魏忠贤早已在殿外躬身等候,见陛下出来,连忙悄无声息地跟了上去,脚步细碎而恭谨,不敢发出半点声响。
直到确认云彻的銮驾已经远去,景秀宫内那股无形的威压才彻底消散,气氛也真正松弛了下来。
柳芜长长地吁了一口气,方才在帝王面前强自镇定的神经此刻才得以放松。
她转过身,几步走到柳如烟身旁,伸手轻轻扶住了她的手臂,一双明亮的眸子中闪烁着异样的光彩,带着几分由衷的赞叹:“姐姐,这位新皇陛下当真是人中龙凤,手段非凡。”

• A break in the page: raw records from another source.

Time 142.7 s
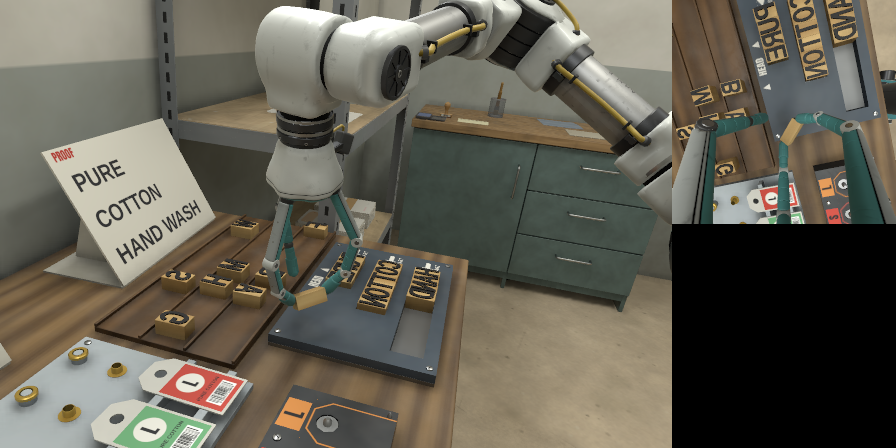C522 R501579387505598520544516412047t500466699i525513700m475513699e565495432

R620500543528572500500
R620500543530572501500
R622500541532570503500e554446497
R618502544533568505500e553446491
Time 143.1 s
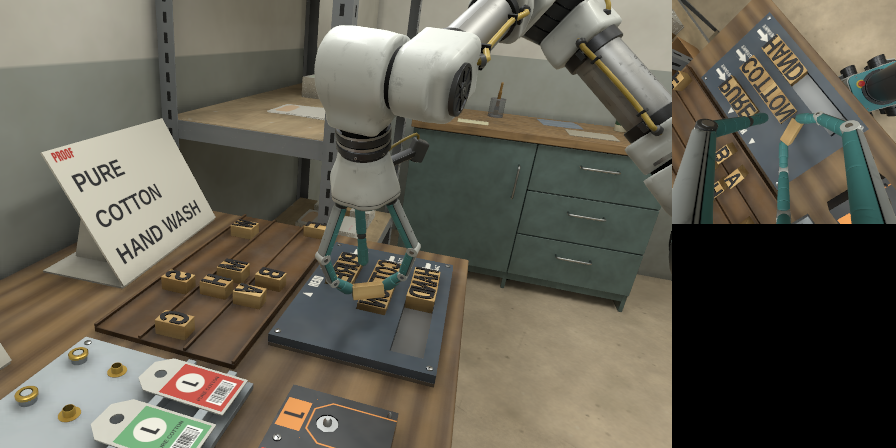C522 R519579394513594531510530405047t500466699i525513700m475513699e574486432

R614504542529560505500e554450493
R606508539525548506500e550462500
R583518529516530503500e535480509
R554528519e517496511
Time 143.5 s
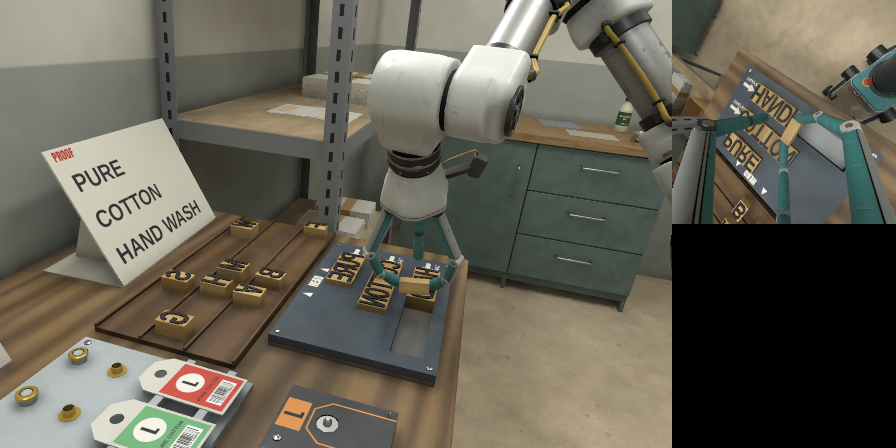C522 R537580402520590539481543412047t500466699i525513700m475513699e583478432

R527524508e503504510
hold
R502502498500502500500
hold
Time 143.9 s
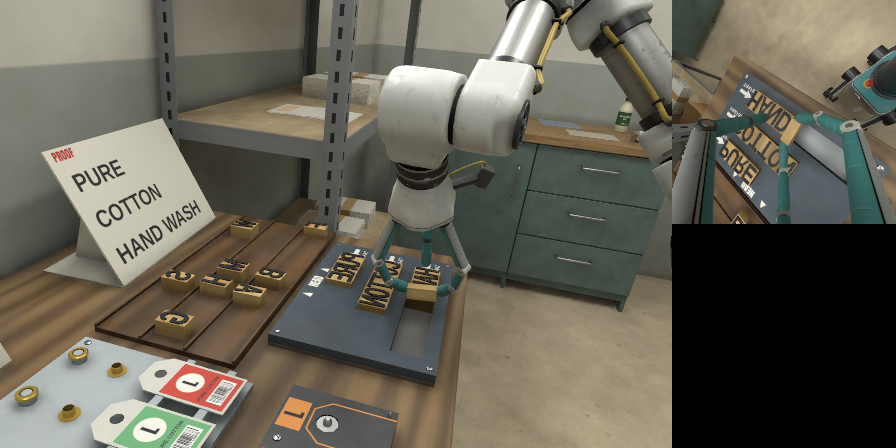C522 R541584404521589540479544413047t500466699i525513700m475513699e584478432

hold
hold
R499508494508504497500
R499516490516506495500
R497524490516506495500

她语气中带着几分直率与欣赏:“行事果决,气度沉凝,而且生得也着实俊朗不凡。姐姐,你当真甘心就这样在深宫之中,虚度这一生的大好年华么?”
这番话,已然是有些逾矩了,带着对姐姐未来的深切关怀与一丝不甘。
柳如烟闻言,保养得宜的脸颊上飞快地掠过一抹不自然的红晕,却又在瞬间隐没无踪。
她的脑海中,不由自主地回**起方才云彻那声平静无波,却又带着无形隔阂的“母后”。
这两个字,像是一根细细的绣花针,轻轻刺入她心底最柔软的角落,泛起一丝难以言喻的酸涩与怅然。
她微微垂下眼帘,长长的睫毛在眼下投下一片浅淡的阴影,掩去了眸底所有的复杂情绪。
声音依旧温和,却带着一丝不容置喙的意味,她轻轻拍了拍柳芜的手背:“小芜,莫要再说这等胡话。哀家如今的身份是太后,安守本分,便是最大的福气了。”
她顿了顿,不着痕迹地岔开了这个让她心绪不宁的话题,语气也变得关切起来:“对了,你方才说天香楼受那元辰宗打压,如今具体情况如何?除了黔州之外,其他地方的分号可还安好?”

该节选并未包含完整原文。